Фонтен опустил бинокль и посмотрел на Джейсона.
– В церкви Святого Причастия? – тихо спросил он.
– Не помню... Который из них?
– Вы видели его в одеянии священника?
– И этот сукин сын также меня видел. Он понял, что я узнал его! Так который?
– Его нет среди них, мсье, – произнес Жан-Пьер, медленно опуская и вновь поднося бинокль к глазам. – Это – еще одна визитная карточка. У Карлоса – тонкий нюх, он – мастер стереометрии. Для него не существует движения по прямой – только с нескольких сторон, на нескольких уровнях.
– Это звучит чертовски по-восточному.
– Значит, вы понимаете. Наверное, его осенило, что вас может не быть на вилле, следовательно, он хочет дать понять, что знает об этом.

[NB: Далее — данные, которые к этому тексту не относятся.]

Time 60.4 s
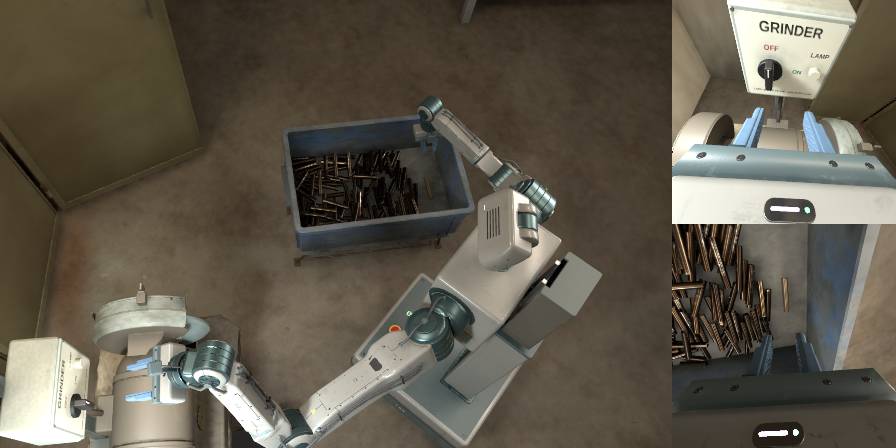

– Так же, как в Нёйи-сюр-Сен...
– Нет, не совсем так. Сейчас у него нет твердой уверенности. А в церкви Святого Причастия он был уверен.
– Ну и что мне предпринять?
– А что бы сделал Хамелеон?
– Самое простое – вообще ничего не делать, – ответил Борн, глядя в бинокль. – Но он не пойдет на это, потому что очень неуверен. Он, должно быть, говорит себе: он знает, что я могу снести этот дом ракетой, поэтому он должен скрываться в каком-то ином месте.
– Думаю, вы правы.
Джейсон взял с подоконника портативную рацию. Нажав на кнопку, он заговорил:
– Джонни?
– Да?
– Видишь тех четырех чернокожих священников на дорожке?
– Да.
– Пусть охранник остановит их и приведет в холл. Пусть он скажет, что их хочет видеть владелец гостиницы.
– Эй, но они не собираются заходить на виллу, они просто пройдут мимо, молясь за охваченного горем человека. Позвонил викарий из города, и я дал разрешение. С ними все о'кей, Дэвид.
– Черта с два, – возразил Джейсон Борн. – Делай, что говорят. – Хамелеон обернулся и взглянул на составленные в кладовке вещи. Встав с табуретки, он подошел к трюмо, вытащил из-за пояса пистолет и саданул рукояткой по зеркалу. Подобрав осколок, он протянул его Фонтену. – Минут через пять после моего ухода начните время от времени пускать зайчики.
– Я встану сбоку от окна, мсье.
– Прекрасная мысль. – Джейсон позволил себе едва заметную усмешку. – Удивительно, что мне даже не пришлось это предлагать.
– А вы что будете делать?
– То же, что и он сейчас. Перевоплощусь в отдыхающего на Монсеррате туриста, гуляющего гостя «Транквилити Инн». – Борн вновь нагнулся к рации, поднял ее, нажал кнопку и отдал указания: – Спустись в магазин мужской одежды в холле и купи мне три разных летних пиджака, пару сандалий, две-три соломенные шляпы с широкими полями и серые или желтовато-коричневые шорты. Потом пошли кого-нибудь в магазин рыболовных снастей – пусть купят леску, выдерживающую сотню фунтов, нож для разделки рыбы и пару сигнальных ракет. Я встречу тебя на ступеньках тут, вверху. Поспеши.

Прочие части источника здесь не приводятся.